Seattle as tastemaker
Bookstores | Life in the US | The industryI love my hometown but am ambivalent about the new trend of its largest retailers — Starbucks, Amazon and Costco — being the arbiters of literary taste. In case you missed it, The New York Times just ran a long piece on this trend.
Amazon is amazing. Its return rate is minuscule compared to the chains and it is very good at selling niche books. But the trend toward selling books at Starbucks and Costco helps the middle while hurting the fringes — the indie bookstores, the ... gulp ... Chin Music Presses. So we get more middling stuff. Not to say that the books Starbucks or Costco sells are bad — far from it — but they always feel like they've gone through one too many corporate tests to get on the shelves.
Take this quote from the NYT piece, for instance:
“We wanted to find extraordinary books that would encourage people to discuss compelling issues” like war, hope, faith and family, said Ken Lombard, president of Starbucks Entertainment.
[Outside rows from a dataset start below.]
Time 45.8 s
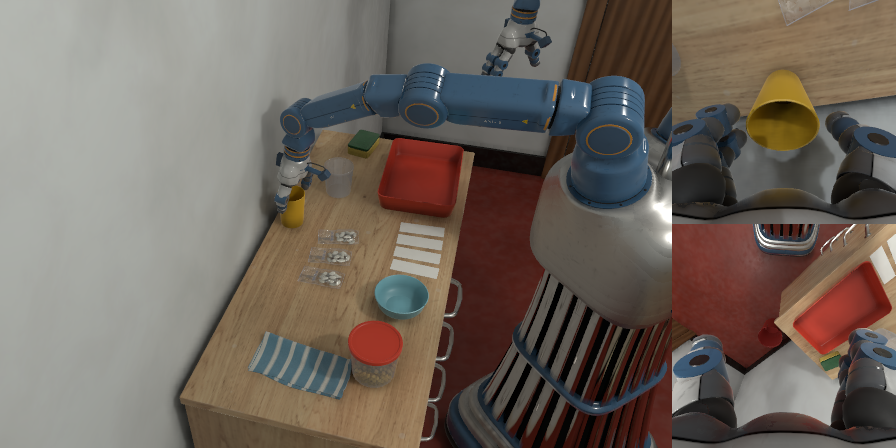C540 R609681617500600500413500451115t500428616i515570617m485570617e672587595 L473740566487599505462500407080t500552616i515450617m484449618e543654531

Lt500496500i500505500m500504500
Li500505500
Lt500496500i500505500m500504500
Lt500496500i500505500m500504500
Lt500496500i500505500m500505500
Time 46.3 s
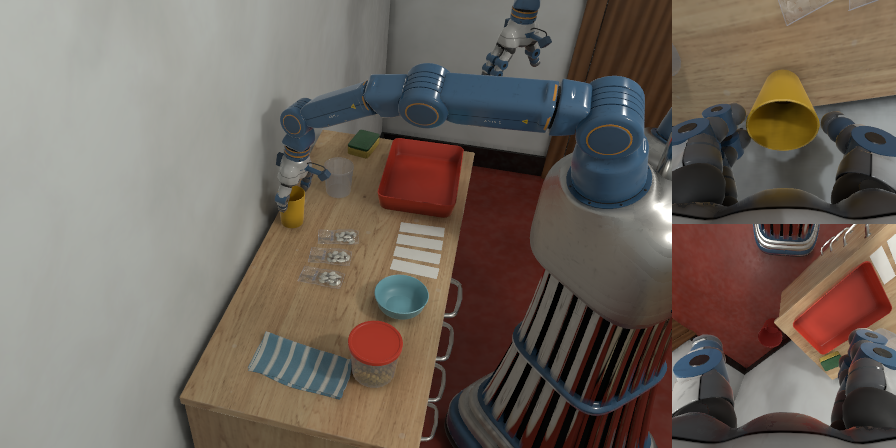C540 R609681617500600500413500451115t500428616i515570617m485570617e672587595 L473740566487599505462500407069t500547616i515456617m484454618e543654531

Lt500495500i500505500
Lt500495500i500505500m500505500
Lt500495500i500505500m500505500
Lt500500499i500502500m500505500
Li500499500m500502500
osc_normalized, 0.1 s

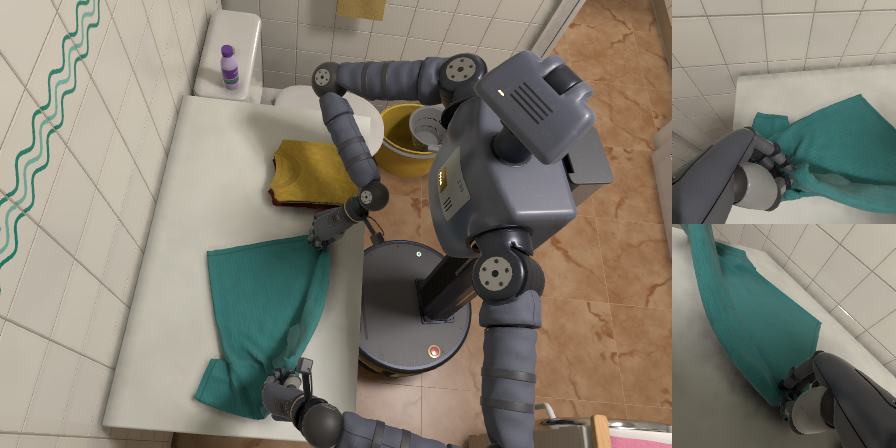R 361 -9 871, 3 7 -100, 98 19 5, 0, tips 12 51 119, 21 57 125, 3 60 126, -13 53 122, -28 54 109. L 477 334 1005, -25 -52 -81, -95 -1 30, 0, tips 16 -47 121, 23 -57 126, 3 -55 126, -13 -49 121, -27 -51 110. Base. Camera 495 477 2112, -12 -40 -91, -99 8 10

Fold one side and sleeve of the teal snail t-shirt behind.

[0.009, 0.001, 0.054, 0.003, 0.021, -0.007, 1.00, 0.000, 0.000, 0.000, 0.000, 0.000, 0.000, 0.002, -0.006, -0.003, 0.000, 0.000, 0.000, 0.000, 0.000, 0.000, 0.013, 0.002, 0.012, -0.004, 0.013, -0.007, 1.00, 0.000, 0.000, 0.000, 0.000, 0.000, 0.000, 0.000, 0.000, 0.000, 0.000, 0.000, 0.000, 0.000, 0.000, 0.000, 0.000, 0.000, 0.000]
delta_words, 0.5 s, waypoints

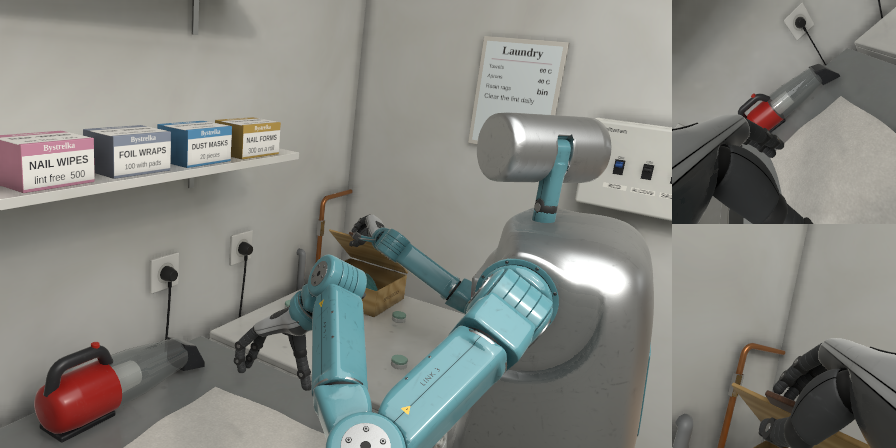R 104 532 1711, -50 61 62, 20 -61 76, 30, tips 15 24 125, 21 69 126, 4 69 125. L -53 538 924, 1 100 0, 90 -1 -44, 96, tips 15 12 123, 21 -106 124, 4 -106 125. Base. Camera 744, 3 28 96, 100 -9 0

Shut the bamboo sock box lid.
There's nothing inherently wrong with that, I suppose, but I'm betting there is going to be a sameness to the way those issues are discussed. It's all so NPR-ish. So friggin' safe. What I like about a good bookstore is the democracy of it. You can pick up the latest by Michael Savage or Howard Zinn. Your choice. It's all there. When Starbucks presents one "compelling" title for three months, I'm reminded why I avoid the chain whenever I can. Read a Starbucks novel, listen to All Things Considered and drive a hybrid... Oh Seattle!
But then again, Seattle is home to this and this. I wonder if it's all connected.